Re: Bug 130397 (Was: Emacs - Ispell problem with i[no]german dictionary)

From:	Kenichi Handa
Subject:	Re: Bug 130397 (Was: Emacs - Ispell problem with i[no]german dictionary)
Date:	Tue, 4 Jan 2005 21:50:33 +0900 (JST)
User-agent:	SEMI/1.14.3 (Ushinoya) FLIM/1.14.2 (Yagi-Nishiguchi) APEL/10.2 Emacs/21.3.50 (sparc-sun-solaris2.6) MULE/5.0 (SAKAKI)

In article <address@hidden>, Agustin Martin <address@hidden> writes:

> I was aware of this, but anyway thanks for reminding. Code is probably too
> ad-hoc, but latin{0,1} thing is also a somewhat ad-hoc scenario, where
> latin0 should have really be named as something like iso-8859-1v2, that is,
> a revision. I cannot imagine somebody using a iso-8859-2 dict and trying to
> write in a iso8859-1 buffer, but with iso-8859-1 and iso-8859-15 that is
> happening too frequently. 

> So we have a lot of people that blindly select the locale @euro variant
> without realizing its implications, and that iso-8859-1 and iso-8859-15
> are different, but very close encodings (from a practical point of view,
> they are fully equivalent for most languages but IIRC french (oe,"Y) and
> finnish {sSzZ}^, ^ stands for caron; the euro symbol seems not significant
> to spellchecking). 

> Furthermore (this is probably fixed by the CVS code you mentioned above),
> in current sid emacs utf-8 files can be checked with a latin1 dict (of
> course if they do not use chars outside latin1) using the ispell.el
> internal reencodings, but fails for iso-8859-15 declared dict.

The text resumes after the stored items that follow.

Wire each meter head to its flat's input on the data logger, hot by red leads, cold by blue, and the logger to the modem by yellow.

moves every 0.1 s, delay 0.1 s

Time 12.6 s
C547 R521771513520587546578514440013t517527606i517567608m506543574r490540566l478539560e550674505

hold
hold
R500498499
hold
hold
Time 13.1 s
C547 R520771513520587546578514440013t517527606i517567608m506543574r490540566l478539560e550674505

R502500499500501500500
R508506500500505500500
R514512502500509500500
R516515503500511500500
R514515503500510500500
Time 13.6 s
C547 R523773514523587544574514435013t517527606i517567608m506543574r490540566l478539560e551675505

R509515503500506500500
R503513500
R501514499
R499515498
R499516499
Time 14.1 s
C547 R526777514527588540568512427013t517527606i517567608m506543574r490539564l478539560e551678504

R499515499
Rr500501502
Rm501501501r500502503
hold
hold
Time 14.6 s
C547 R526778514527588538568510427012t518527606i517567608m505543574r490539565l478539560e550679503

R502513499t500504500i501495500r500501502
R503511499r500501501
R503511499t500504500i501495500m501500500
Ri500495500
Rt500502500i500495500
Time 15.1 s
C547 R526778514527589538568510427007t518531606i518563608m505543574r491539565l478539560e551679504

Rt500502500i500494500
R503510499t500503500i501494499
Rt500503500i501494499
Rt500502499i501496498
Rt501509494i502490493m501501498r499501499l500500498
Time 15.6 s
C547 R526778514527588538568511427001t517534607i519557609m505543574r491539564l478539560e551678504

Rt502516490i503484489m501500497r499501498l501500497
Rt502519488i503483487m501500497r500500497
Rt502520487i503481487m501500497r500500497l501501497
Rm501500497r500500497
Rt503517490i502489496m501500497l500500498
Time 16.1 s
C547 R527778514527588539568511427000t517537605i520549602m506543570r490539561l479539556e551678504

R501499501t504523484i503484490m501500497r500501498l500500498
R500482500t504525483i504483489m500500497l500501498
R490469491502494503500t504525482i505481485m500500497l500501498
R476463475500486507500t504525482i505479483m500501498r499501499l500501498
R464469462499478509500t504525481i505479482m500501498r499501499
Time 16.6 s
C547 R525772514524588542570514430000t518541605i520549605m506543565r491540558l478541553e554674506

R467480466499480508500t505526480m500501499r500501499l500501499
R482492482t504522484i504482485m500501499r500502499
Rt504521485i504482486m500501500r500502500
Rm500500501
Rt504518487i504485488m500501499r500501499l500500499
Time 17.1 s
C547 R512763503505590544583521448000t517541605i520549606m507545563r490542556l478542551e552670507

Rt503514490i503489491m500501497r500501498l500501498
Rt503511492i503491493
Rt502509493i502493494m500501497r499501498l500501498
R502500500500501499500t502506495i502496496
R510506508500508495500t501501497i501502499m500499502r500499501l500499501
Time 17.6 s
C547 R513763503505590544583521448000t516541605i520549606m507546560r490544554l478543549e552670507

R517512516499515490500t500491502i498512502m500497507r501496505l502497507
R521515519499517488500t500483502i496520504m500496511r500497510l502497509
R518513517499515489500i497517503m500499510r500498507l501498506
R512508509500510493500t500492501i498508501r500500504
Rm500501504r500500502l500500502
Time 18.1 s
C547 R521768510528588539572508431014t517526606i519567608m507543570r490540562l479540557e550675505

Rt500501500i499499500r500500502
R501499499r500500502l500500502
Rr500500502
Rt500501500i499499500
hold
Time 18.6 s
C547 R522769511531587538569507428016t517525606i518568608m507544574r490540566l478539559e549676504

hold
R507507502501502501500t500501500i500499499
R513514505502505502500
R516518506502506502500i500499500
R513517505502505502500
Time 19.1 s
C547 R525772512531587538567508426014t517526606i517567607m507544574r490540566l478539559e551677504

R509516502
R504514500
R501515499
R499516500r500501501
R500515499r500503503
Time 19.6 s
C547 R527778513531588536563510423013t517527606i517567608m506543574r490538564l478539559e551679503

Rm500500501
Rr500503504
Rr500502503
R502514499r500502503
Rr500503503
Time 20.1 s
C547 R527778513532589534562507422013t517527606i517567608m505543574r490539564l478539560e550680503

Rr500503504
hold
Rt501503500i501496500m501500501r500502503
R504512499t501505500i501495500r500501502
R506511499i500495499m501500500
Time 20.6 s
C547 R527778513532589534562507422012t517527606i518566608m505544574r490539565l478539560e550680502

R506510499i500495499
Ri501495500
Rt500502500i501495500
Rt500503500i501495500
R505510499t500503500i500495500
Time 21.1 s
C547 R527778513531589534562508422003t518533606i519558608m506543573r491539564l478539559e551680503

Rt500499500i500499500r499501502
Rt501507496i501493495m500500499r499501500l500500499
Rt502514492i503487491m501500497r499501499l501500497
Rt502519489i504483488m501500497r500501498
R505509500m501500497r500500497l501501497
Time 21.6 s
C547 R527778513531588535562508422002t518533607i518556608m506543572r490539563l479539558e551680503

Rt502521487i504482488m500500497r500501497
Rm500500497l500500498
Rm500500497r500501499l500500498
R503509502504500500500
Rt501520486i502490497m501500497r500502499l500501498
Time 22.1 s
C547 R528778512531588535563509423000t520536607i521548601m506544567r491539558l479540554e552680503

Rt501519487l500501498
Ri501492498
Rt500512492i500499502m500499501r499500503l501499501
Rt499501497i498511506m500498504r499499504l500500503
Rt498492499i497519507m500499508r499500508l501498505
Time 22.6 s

No, this is not yet fixed.

> The current state of ispell dicts in Debian is that ifrench is iso-8859-15
> as default (although has a real latin1 entry), while finnish do not set at
> all the {s,z}-caron chars, so it is a fully latin1 entry. aspell-fr and
> aspell-fi are set to plain latin1.

> So the only language that might currently require extra work is french, and
> for it I find reasonable to use for emacs as default the iso-8859-15 entry
> (tagged as iso-8859-1 for the above sustem to work). For this I would like
> to hear Lionel's point of view, since he has put a lot of effort to make
> iso-8859-15 available for spellchecking (Hi, Lionel). 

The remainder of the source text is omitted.